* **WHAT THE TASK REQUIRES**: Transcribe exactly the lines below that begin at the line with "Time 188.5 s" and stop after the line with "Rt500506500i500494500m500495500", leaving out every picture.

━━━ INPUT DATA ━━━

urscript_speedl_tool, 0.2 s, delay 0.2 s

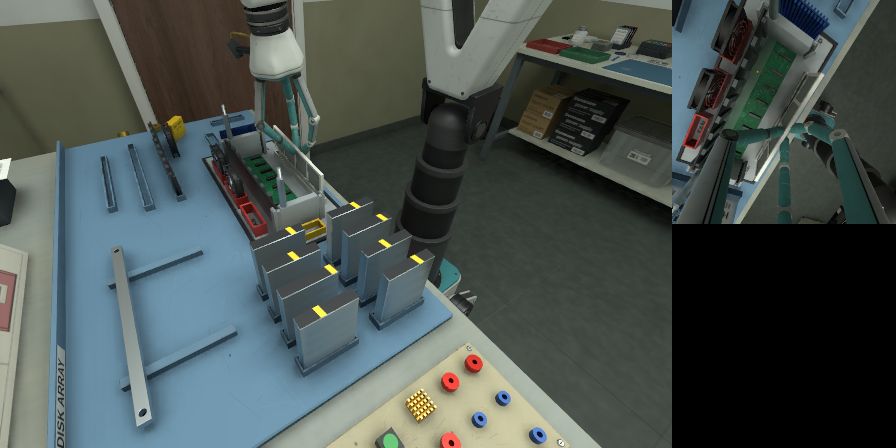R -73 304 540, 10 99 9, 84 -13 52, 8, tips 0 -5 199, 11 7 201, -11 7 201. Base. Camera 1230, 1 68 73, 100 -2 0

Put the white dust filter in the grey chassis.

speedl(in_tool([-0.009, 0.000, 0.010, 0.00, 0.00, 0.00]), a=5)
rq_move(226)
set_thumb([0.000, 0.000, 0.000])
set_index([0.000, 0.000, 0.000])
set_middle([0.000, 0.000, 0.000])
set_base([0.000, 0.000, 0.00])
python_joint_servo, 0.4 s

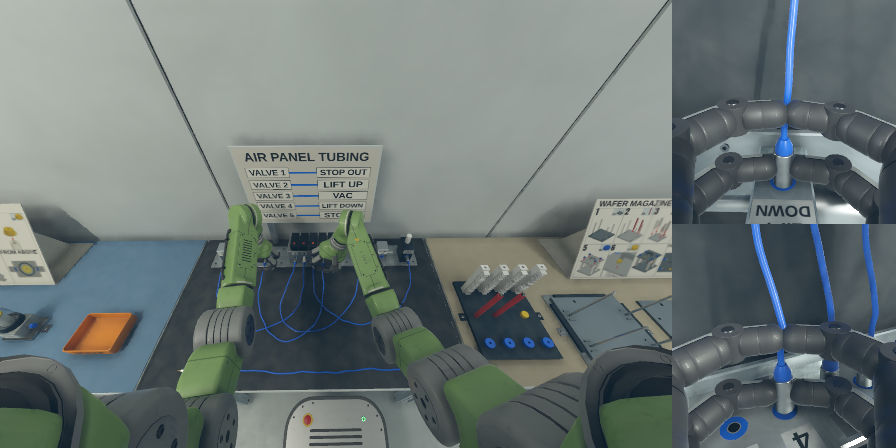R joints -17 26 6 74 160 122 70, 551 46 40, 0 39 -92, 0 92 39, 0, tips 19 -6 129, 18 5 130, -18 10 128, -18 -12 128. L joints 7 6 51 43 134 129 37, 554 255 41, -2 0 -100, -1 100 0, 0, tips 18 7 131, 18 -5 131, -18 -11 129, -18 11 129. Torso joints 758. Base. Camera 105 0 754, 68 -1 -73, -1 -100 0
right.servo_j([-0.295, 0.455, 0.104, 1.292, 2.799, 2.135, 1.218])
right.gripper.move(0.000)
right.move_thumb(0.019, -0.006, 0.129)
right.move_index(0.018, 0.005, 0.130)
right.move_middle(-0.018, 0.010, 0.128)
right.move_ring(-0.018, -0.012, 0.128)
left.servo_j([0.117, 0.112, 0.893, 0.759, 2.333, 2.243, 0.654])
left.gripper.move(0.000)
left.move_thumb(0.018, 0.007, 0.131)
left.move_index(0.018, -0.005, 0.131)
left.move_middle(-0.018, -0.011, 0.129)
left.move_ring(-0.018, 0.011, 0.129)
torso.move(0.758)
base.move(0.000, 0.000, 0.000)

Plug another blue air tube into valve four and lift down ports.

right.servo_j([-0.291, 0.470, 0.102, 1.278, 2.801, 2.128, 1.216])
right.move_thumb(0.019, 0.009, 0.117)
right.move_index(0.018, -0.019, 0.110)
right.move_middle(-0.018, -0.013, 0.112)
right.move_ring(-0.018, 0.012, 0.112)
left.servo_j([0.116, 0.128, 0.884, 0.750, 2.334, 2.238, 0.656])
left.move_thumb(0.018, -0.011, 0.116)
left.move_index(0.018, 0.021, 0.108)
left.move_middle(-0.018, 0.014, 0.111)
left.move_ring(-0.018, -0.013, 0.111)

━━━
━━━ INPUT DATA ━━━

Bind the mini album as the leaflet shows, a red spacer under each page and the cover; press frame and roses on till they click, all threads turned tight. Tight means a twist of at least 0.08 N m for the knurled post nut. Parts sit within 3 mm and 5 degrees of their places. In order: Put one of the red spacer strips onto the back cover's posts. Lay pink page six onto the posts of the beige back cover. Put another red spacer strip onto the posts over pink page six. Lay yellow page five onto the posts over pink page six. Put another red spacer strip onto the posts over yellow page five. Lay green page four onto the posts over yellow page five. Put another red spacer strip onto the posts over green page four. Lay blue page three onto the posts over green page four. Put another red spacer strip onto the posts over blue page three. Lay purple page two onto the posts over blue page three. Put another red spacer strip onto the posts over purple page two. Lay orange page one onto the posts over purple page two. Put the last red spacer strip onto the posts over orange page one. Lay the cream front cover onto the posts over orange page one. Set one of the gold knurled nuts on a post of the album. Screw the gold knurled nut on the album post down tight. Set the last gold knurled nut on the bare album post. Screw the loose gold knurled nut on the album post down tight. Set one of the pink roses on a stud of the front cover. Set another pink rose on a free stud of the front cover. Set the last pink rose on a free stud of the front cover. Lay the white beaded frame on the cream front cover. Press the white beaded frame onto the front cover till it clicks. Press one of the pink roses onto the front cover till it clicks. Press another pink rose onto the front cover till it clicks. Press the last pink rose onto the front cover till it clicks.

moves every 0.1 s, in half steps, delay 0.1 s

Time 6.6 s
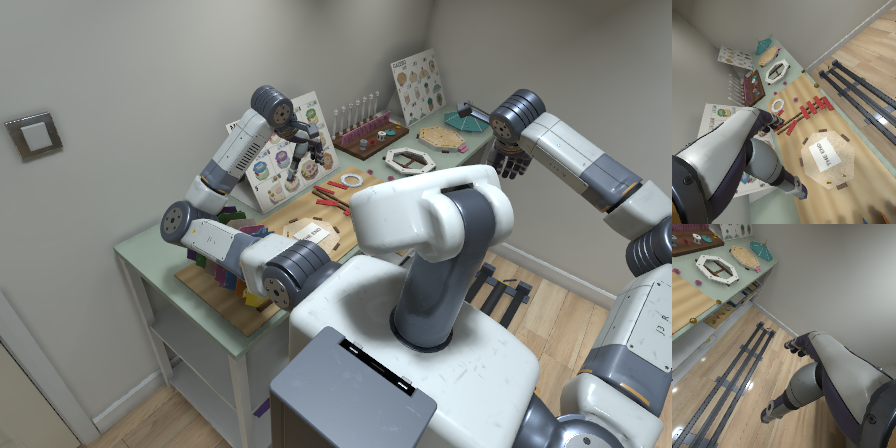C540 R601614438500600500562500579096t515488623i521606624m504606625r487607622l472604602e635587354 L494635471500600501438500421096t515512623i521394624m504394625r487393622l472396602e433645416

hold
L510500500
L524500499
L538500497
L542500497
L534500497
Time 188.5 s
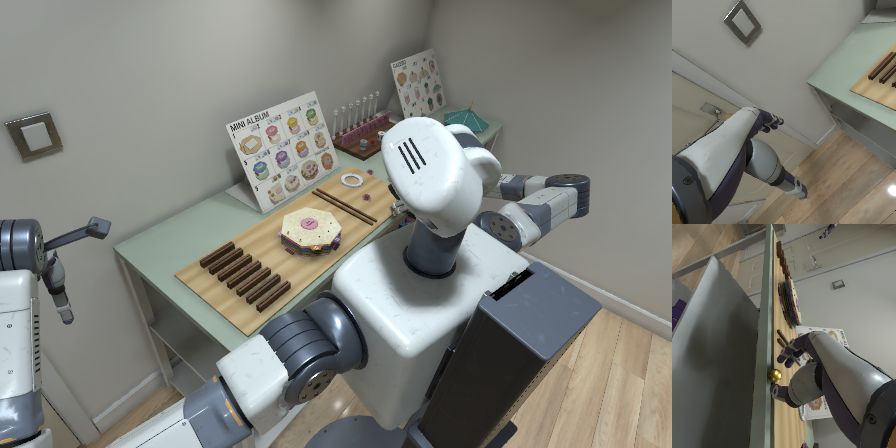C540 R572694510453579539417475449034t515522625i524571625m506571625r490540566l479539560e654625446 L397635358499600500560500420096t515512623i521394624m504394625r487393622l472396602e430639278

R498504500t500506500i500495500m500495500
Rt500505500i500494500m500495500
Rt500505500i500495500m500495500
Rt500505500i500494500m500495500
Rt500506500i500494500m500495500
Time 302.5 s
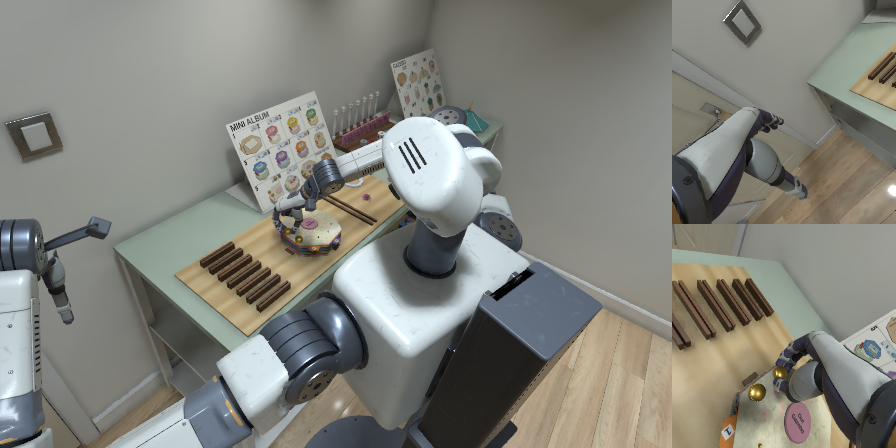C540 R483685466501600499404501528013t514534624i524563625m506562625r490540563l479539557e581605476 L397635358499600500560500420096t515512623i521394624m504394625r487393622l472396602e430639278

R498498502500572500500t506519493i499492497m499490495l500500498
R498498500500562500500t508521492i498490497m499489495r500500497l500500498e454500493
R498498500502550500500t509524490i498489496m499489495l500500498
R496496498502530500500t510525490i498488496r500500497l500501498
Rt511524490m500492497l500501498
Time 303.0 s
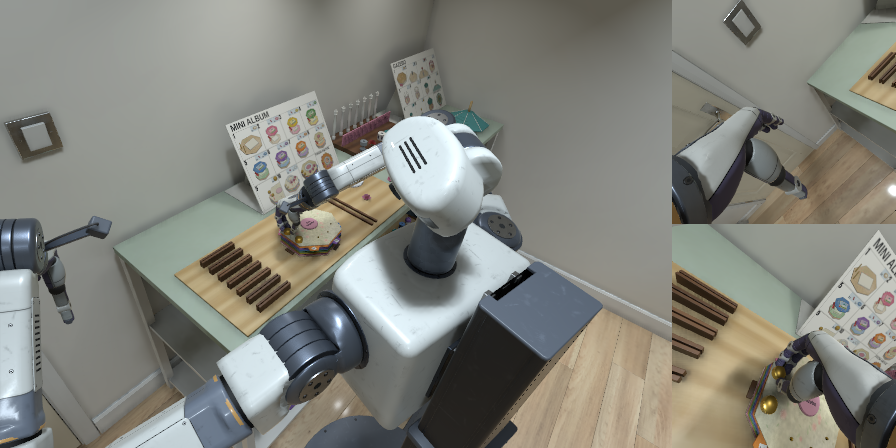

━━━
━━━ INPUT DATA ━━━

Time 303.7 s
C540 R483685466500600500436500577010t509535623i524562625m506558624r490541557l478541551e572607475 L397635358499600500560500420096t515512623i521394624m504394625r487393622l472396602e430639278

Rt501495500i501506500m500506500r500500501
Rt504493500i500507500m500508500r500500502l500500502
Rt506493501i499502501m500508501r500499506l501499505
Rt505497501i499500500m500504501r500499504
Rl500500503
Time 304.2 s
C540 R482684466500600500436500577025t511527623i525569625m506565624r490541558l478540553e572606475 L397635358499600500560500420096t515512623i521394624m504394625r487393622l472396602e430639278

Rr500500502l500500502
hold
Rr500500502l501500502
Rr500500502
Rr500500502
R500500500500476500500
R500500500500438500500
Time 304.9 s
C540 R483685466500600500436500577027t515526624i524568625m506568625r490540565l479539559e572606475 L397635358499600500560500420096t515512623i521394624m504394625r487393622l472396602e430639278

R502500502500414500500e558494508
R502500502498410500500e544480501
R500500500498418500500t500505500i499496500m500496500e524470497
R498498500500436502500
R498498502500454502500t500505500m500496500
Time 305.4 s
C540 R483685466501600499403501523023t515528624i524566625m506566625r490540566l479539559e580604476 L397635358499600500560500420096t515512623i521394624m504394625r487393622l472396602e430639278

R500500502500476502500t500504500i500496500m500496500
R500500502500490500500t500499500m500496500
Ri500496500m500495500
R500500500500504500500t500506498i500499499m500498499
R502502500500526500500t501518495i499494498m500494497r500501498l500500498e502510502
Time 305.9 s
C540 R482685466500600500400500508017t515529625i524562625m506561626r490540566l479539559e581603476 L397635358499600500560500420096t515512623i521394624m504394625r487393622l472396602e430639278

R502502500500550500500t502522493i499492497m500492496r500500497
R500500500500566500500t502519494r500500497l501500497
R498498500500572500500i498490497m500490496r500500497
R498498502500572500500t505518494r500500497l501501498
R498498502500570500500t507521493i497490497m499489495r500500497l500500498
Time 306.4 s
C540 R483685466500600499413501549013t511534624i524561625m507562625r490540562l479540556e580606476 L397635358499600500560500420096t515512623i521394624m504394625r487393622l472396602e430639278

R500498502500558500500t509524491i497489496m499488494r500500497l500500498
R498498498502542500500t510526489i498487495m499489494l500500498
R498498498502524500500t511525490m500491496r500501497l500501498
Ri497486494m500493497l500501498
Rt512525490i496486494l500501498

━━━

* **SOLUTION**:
Time 188.5 s
C540 R572694510453579539417475449034t515522625i524571625m506571625r490540566l479539560e654625446 L397635358499600500560500420096t515512623i521394624m504394625r487393622l472396602e430639278

R498504500t500506500i500495500m500495500
Rt500505500i500494500m500495500
Rt500505500i500495500m500495500
Rt500505500i500494500m500495500
Rt500506500i500494500m500495500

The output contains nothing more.